Abstract: Recent advances in brain recording technologies are transforming neuroscience, offering unprecedented abilities to measure neural activity and the behavior it gives rise to.  These recordings have the potential to offer new insights into biological computation, but their size and complexity pose a serious challenge.  In parallel, advances in machine learning have risen to meet this challenge, giving us new tools for modeling complex data generating processes and then fitting these models at scale. I will present two examples of our recent work on discovering structure in large scale neural and behavioral data with new machine learning methods, which we call point process latent variable models.  First, we consider the problem of inferring latent cell types and the functional networks that connect them, given access to only the spike times of a population of neurons. Such data are naturally modeled as a point process, but standard point process models fail to capture this underlying structure.  We blend latent variable models of random networks with Hawkes processes (a class of interacting point processes) to build a generative model of neural spike trains, and we develop Bayesian inference algorithms to reason about the underlying cell types and networks.  In the second example, we use similar methods to study how exogenous sensory inputs and internal states jointly determine the natural behavior of larval zebrafish, an important model organism in neuroscience.  Fit to twenty hours of video recordings, our model reveals interpretable classes of swim bouts and shows how prey locations combine with latent hunger state to predict future behavior.  These examples illustrate the potential for bringing new machine learning techniques to bear on complex neural and behavioral datasets. 

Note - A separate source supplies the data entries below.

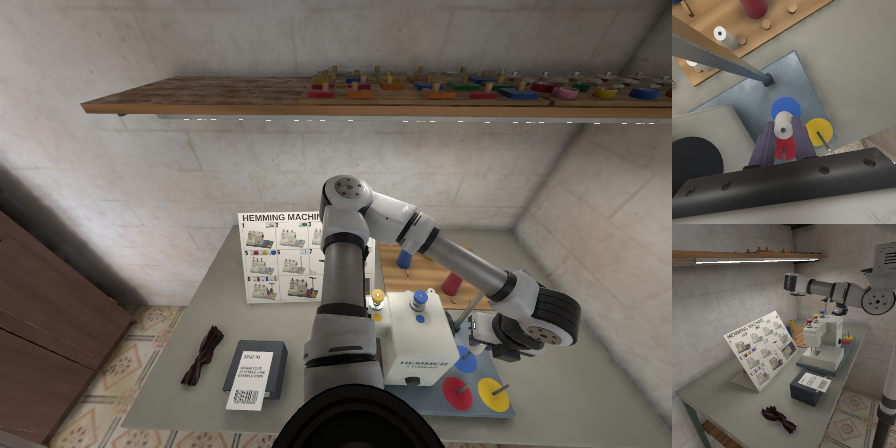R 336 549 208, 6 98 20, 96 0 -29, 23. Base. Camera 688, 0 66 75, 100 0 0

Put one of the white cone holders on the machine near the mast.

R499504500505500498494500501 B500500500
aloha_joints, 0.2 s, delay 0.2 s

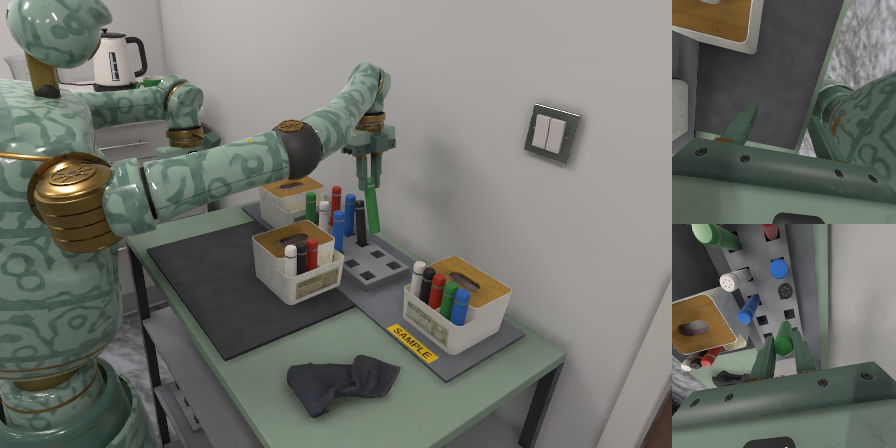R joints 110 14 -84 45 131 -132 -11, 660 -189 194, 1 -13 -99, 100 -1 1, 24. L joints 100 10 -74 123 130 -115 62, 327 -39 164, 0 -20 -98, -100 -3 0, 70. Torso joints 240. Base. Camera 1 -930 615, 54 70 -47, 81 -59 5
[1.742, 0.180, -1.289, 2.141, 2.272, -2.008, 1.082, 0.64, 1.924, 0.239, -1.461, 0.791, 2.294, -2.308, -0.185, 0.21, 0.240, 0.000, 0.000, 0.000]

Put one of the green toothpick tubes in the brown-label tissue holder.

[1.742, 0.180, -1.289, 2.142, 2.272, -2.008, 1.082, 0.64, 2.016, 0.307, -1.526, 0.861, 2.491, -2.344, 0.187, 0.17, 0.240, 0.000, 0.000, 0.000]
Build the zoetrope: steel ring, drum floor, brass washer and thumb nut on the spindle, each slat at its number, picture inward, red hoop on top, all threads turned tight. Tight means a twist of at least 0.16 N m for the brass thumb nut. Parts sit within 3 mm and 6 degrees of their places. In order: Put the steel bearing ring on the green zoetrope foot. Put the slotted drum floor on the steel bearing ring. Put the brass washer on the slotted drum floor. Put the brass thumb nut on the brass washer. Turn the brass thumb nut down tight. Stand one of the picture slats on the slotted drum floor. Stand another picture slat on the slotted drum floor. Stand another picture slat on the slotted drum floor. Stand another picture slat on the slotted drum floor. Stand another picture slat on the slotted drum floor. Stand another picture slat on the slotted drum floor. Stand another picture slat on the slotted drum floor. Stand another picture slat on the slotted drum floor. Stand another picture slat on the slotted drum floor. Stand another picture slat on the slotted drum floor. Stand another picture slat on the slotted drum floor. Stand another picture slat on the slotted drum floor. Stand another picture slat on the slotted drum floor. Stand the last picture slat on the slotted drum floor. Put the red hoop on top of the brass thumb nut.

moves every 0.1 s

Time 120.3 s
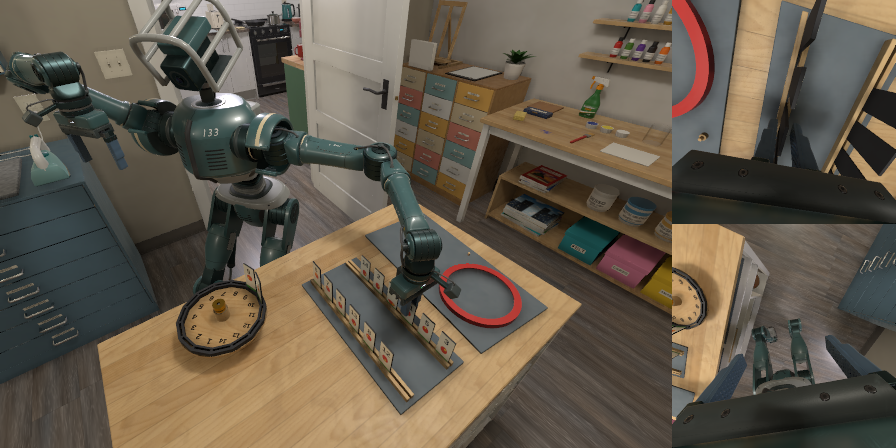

Bio: Scott is a Postdoctoral Fellow in the labs of David Blei and Liam Paninski at Columbia University. He completed his Ph.D. in Computer Science at Harvard with Ryan Adams and Leslie Valiant.  He received his B.S. in Electrical and Computer Engineering from Cornell (Go Big Red!) and is thrilled to be returning to his alma mater for this talk. His research is focused on machine learning, computational neuroscience, and the general question of how computer science and statistics can help us decipher neural computation. Next summer, Scott will be joining Stanford University as an Assistant Professor in the Statistics Department and the Stanford Neurosciences Institute.